Effects of sand dredgingThe mining company proposes to skim the surface of the sea bottom, spreading its impact over a large area. It obviously aims to skim the deep layer of new sand, only 10-30 cm thick. But in this layer, marine organisms have settled, and they have produced shells and they have trapped fine sand, thus diminishing the sand's quality. Skimming the surface of the sea bed would also disturb an unnecessarily large area, while retrieving sand of poor quality. It would be better in this respect to stay stationary and take the sand from deeper down, making potholes. But such dips in the bottom could cause damage to trawler fishing gear, while lasting for many years. A compromise could be set at 1-2m hole depth.
Estimating about 200 working days at sea per year, the daily quantity taken would amount to 350m3 (50 truck loads). When skimming the bottom to 0.3m, an area of 1000m2 is stirred daily (a quarter acre section). When dredging to 1.2m, only one quarter of that will be disturbed every day. When dredging to 0.1m, as proposed, an area of 3000m2 is stirred daily. Because the track is effectively 0.3-0.5m wide, a much larger area is affected, while 10km of track is made each day. This track is comparable to that drawn by the otter boards of a common fishing trawler. However, one such trawler makes over 100km of such tracks each fishing day, while being only one of the many fishing trawlers operating in this area. Yet when one dives down to the sand bottom, one seldom finds a track, which indicates that natural perturbation by storms and animals is high.

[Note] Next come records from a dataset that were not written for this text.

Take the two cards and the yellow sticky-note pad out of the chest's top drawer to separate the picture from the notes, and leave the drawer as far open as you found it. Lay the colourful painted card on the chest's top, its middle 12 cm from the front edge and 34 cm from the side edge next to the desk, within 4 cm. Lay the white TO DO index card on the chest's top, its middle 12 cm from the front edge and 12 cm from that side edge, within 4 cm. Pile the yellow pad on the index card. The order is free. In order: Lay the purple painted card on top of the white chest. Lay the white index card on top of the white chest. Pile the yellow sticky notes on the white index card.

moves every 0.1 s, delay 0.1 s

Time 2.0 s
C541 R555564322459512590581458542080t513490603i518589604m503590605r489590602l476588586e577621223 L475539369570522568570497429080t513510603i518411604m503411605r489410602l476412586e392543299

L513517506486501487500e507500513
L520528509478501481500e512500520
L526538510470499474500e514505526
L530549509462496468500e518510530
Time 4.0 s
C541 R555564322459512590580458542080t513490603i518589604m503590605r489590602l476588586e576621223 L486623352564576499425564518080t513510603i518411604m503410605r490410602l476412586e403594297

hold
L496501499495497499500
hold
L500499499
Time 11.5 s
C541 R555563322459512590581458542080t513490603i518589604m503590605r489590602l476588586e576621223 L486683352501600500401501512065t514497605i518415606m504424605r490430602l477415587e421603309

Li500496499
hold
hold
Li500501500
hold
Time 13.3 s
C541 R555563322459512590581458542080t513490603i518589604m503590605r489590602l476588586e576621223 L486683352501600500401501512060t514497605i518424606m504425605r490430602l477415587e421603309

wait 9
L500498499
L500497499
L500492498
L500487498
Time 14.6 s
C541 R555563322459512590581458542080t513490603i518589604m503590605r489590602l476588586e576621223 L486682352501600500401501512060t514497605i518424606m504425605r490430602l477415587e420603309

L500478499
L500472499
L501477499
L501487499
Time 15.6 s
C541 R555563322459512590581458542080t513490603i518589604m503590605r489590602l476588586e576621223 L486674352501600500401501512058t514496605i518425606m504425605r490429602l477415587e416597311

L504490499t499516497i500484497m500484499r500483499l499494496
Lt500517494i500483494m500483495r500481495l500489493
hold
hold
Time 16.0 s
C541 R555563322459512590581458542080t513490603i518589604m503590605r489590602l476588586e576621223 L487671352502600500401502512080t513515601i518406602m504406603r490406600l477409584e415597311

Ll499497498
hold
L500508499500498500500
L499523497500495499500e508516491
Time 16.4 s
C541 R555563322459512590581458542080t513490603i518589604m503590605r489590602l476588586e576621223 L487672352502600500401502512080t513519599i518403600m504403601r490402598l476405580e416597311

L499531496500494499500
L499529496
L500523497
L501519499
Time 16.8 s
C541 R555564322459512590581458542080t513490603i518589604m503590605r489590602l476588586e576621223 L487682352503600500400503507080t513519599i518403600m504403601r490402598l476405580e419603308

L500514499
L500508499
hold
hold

Undoubtedly the sand will be sieved as it is pumped up, and the dregs containing shell and other material, dumped overboard. Raining down on the bottom, they will remain on top like a suffocating blanket, possibly impairing the functioning of the sea soil beneath. But the larger marine organisms will also be returned to their habitat this way. By the digging action of large sea soil organisms, the soil is turned regularly, but it is not known how often and to what depth. Burrowing sea organisms like the tuatua clam live right in the breaker zone, being active enough to keep up with the constant churning of the sand. The deeper living tawera is also a rapid burrower. Because it is proposed to trailer-dredge shallow, narrow strips, blanketing of the sea bottom will not be a problem. The organisms living in the sea soil are used to being disturbed regularly by large storms.

As the sand is suctioned, a plume of silt will develop, both over the bottom and near the surface. It will pollute the sea water for some time, and promote plankton blooms from the released nutrients. Poisons such as heavy metals and hydrogen sulphide, locked up over time within the sea soil, are released again. Whereas river plumes happen only after large rains, this plume will be there most of the year, although changing location frequently. In late summer, when a thermocline has developed in mid water, effectively preventing the bottom-released nutrients from reaching the surface, the surface plume will exercise its fertilising effect most. However, its size is very small compared to that of rivers and it moves around constantly. Large storms also stir the bottom, releasing mud and nutrients, while mixing the water column.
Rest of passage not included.